On the merits, the court providently exercised its discretion in compelling Serenity to produce all documents relating to distributions that Serenity received from Allergen and Serenity's disposition of those funds (see Those Certain Underwriters at Lloyds, London v. Occidental Gems, Inc., 11 N.Y.3d 843, 845, 873 N.Y.S.2d 239, 901 N.E.2d 732 [2008] ). Plaintiff demonstrated that the requested disclosures were material and necessary to prosecute its veil-piercing and fraudulent conveyance ( Debtor and Creditor Law §§ 274 – 276 ) claims, and defendants’ arguments in opposition were unavailing (see CPLR 3101[a] ). Defendants’ arguments were largely attempts to relitigate the merits of plaintiff's claims, which were not properly raised on a discovery motion. To the extent the arguments related to the scope of disclosure, the court properly declined to limit discovery to the specific April 2018 conveyance identified in the complaint and in the court's prior decision denying the individual defendants’ motion to dismiss. The court also properly concluded that plaintiff was entitled to discovery on transactions that occurred prior to its retention by defendants to represent Serenity in the underlying patent litigations (see Kendzia v. Gregian, 222 A.D.2d 1008, 1009, 635 N.Y.S.2d 886 [4th Dept. 1995] ; JR & J Holding Co. v. Rabinowitz, 201 A.D.2d 535, 536, 607 N.Y.S.2d 724 [2d Dept. 1994] ). Serenity's merger with Acerus Pharmaceuticals Corp., which had purportedly agreed to assume defendants’ liabilities in this action, did not negate the need for discovery on plaintiff's claims. Defendants’ characterization of plaintiff's discovery requests as prematurely seeking postjudgment enforcement was properly rejected (see Ross v. Stuart Intl., 275 A.D.2d 650, 651, 713 N.Y.S.2d 324 [1st Dept. 2000] ; Chase Manhattan Bank [N.A.] v. 264 Water St. Assoc., 174 A.D.2d 504, 505, 571 N.Y.S.2d 281 [1st Dept. 1991] ).

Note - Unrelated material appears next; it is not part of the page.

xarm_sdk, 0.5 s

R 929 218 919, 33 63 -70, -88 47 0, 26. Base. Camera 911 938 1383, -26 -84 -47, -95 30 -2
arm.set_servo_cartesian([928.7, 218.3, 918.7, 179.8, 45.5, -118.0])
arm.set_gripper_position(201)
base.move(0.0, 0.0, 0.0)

However, the remaining relief granted by the order under review, insofar as challenged upon this appeal, was improperly granted.
Plaintiff failed to make the requisite "strong showing of necessity" for disclosure of the individual defendants’ tax returns. Contrary to plaintiff's position, the existence of viable veil-piercing and fraudulent conveyance claims does not, standing alone, justify disclosure of an individual's personal tax returns (see Samsung Am., Inc. v. Yugoslav–Korean Consulting & Trading Co., 199 A.D.2d 48, 48, 604 N.Y.S.2d 112 [1st Dept. 1993] ). Plaintiff does not identify any information contained in the tax returns that is not available from other sources (cf. Holme v. Global Mins. & Metals Corp., 90 A.D.3d 423, 423–424, 934 N.Y.S.2d 30 [1st Dept. 2011] ).
Plaintiff failed to establish that the individual defendants’ personal audit and financial planning documents were material and necessary to the prosecution of its claims, inasmuch as these are not the types of documents generally used to analyze veil-piercing or fraudulent conveyance claims.
Plaintiff also did not show that the individual defendants’ investment and bank account statements were material and necessary to the prosecution of their claims. Information concerning transfers of funds from Serenity to the individual defendants is best gleaned from Serenity's own investment and bank account statements, which are undisputedly subject to disclosure. It is the initial transfer of funds from Serenity to the individual defendants that shows intent to defraud creditors, not the actions taken by the individual defendants after they received those funds. Plaintiff articulates no substantial need to trace Serenity's funds after they were transferred to the individual defendants.
Finally, as to the interrogatories seeking the identification of trusts with which the individual defendants are affiliated, such information is relevant to this action only with respect to trusts that have engaged in transactions with Serenity. Accordingly, we so limit the scope of defendants’ required response to the interrogatories.